Currently, S3 Select
does not support OFFSET
and hence we cannot paginate the results of the query. Hence, we use scanrange
feature to stream the contents of the S3 file.
Background
Importing (reading) a large file leads Out of Memory
error. It can also lead to a system crash event. There are libraries viz. Pandas, Dask, etc. which are very good at processing large files but again the file is to be present locally i.e. we will have to import it from S3 to our local machine. But what if we do not want to fetch and store the whole S3 file locally at once? 🤔
Well, we can make use of AWS S3 Select
to stream a large file via it's ScanRange
parameter. This approach…
✔️ Benefits of using S3-Select
- Reduced IO — thus better performance
- Reduced costs due to smaller data transfer fees
- Multiple chunks can be run in parallel to expedite the file processing using
ScanRange
in multiple threads/processes
❗ Limitations of S3 Select
- The maximum length of a record in the input or result is 1 MB
- Amazon S3 Select can only emit nested data using the JSON output format
- S3 select returns a stream of encoded bytes, so we have to loop over the returned stream and decode the output
records['Payload'].decode('utf-8')
- Only works on objects stored in CSV, JSON, or Apache Parquet format. For more flexibility/features, you can go for AWS Athena
📑 Resources
- My GitHub repository demonstrating the above approach
- AWS S3 Select boto3 reference
- AWS S3 Select userguide
- AWS S3 Select Example
You might also wanna read a sequel of this post 👇
Top comments (4)
Hi Idris, Great post!
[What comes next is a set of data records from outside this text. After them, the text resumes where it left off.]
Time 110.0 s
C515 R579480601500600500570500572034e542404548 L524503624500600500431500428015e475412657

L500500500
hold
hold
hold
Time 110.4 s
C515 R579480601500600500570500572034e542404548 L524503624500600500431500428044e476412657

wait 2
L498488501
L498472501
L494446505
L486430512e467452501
I tried to do a similar code where I select all data from a s3 file and recreated this same file locally with the same exact format. But after building the file I noticed that the local file had fewer records than the real one. As I increased the chunk size of the scan range the difference between the s3 file and the local file diminished. Do you have any idea why this might happen? Obs: file format: CSV , No compression, 5000 and 20000 bytes chunk range used for the tests. Once again, thank you for the post.
Hi,
Glad that you liked the post and it helped you in your use-case.
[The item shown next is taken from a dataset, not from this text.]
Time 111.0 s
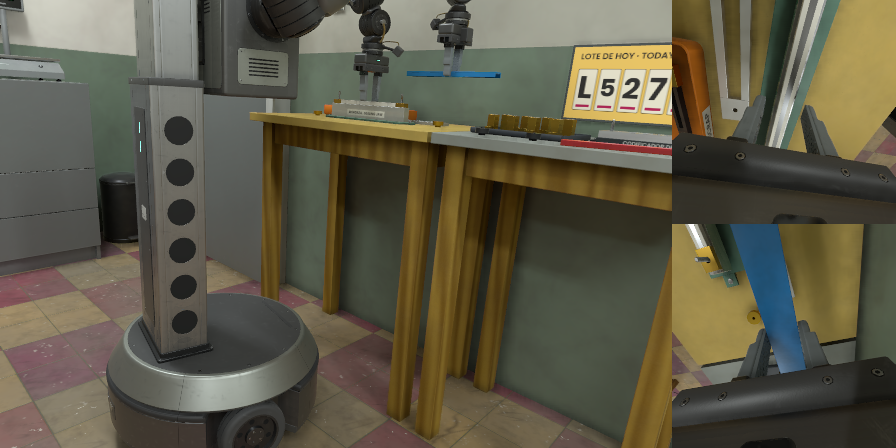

With this process of streaming the data, you have to keep retrieving the file chunk from S3 until you reach the total file size. I would recommend to clone this repo and compare with your local code to identify if you missed something 😉
Optionally, I would recommend to also check out the sequel to this post for parallel processing 😁
Parallelize Processing a Large AWS S3 File
Idris Rampurawala ・ Jun 25 ・ 6 min read
Thank you! I found out what I was missing, I made the start_byte = end_byte + 1. Losing one row per chunk. Your next article was exact what I was looking for for the next step of my program.
Is this the maximum file size of the file on S3?
Is there any size limit on the file that I want to "filter"?